For The Witch est รฉgalement une รฉtude de personnage dรฉconcertante sur une famille qui se dรฉsintรจgre sous nos yeux, et qui laisse ses prรฉjugรฉs et ses rรฉpressions patriarcales la conduire vers la damnation. Avec un ensemble d’acteurs captivants, dont le tour de force d’Anya Taylor-Joy dans le rรดle de Thomasin, le puritain qui cherche dรฉsespรฉrรฉment ร rester pur, le film se prรฉlasse dans sa dextรฉritรฉ avec un anglais moderne prรฉcoce.

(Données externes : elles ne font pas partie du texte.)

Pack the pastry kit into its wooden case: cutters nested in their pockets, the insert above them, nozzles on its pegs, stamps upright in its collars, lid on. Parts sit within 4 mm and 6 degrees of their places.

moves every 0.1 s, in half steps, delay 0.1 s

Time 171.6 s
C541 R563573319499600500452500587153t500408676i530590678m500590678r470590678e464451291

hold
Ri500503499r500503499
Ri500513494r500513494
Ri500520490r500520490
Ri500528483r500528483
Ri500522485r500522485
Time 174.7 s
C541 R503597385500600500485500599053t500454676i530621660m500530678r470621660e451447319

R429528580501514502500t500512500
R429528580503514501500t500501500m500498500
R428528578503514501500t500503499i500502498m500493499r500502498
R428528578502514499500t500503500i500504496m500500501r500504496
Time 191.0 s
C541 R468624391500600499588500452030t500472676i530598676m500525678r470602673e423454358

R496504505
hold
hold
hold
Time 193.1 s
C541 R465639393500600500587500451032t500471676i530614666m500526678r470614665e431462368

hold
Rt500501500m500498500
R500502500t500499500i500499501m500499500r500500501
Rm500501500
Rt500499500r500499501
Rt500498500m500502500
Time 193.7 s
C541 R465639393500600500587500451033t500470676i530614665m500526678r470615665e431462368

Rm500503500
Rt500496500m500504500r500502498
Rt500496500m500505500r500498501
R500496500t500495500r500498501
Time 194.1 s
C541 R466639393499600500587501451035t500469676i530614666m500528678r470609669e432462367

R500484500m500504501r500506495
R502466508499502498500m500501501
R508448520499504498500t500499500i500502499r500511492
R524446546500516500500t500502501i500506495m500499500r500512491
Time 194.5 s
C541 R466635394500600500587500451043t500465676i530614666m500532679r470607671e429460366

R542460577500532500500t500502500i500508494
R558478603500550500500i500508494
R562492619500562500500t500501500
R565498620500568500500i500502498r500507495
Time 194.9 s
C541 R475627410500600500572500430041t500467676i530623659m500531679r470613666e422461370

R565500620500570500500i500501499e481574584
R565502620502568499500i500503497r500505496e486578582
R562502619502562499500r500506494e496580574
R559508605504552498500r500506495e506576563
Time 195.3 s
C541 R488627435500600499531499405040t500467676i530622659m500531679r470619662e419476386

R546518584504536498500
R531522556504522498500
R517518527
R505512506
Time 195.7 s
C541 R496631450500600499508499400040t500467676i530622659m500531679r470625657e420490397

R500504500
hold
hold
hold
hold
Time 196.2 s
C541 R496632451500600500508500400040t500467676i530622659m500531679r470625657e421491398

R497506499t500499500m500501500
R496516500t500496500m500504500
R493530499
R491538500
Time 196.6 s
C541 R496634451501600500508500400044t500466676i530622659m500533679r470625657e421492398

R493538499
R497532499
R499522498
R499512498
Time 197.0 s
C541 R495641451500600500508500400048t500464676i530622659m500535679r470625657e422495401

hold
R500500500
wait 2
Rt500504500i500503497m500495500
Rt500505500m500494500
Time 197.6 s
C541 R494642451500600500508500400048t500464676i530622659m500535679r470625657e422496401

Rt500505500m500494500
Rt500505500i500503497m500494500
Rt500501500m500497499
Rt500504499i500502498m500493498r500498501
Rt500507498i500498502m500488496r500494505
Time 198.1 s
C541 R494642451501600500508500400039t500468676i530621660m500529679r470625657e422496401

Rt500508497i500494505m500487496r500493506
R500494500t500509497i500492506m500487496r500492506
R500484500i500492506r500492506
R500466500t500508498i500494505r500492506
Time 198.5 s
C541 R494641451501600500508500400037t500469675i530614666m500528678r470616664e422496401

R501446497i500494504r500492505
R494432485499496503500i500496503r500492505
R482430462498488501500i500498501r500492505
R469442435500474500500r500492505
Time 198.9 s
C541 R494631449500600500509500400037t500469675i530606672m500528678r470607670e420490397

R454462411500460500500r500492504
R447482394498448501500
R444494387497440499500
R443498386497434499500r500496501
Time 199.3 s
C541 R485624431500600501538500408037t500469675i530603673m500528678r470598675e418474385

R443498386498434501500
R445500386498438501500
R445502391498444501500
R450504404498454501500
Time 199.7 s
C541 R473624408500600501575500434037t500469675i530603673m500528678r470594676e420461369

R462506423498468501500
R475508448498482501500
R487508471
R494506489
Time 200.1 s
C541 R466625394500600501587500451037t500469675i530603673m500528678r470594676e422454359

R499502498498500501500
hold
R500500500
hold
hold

Tout cela augmente la tension jusqu’ร un troisiรจme acte transcendant, qui peut รชtre lu ร juste titre comme une รฉtreinte de dรฉsespoir ou une extase libรฉrรฉe, selon la personne ร qui l’on demande. Plus qu’un grand film d’horreur, La Sorciรจre est carrรฉment l’un des meilleurs films amรฉricains produits au cours de ce siรจcle.
1. Hรฉrรฉditรฉ (2018)
Les dรฉbuts d’Ari Aster en tant que rรฉalisateur sont devenus une sorte de rรฉfรฉrence pour les films d’horreur d’un genre particulier, que l’on veuille les qualifier d'”รฉlevรฉs”, d'”artistiques” ou autre. Quel que soit le nom qu’on lui donne, Hรฉrรฉditaire est un dรฉbut exceptionnel et une ลuvre รฉcrasante et oppressante sur une famille maudite et chargรฉe de chagrin.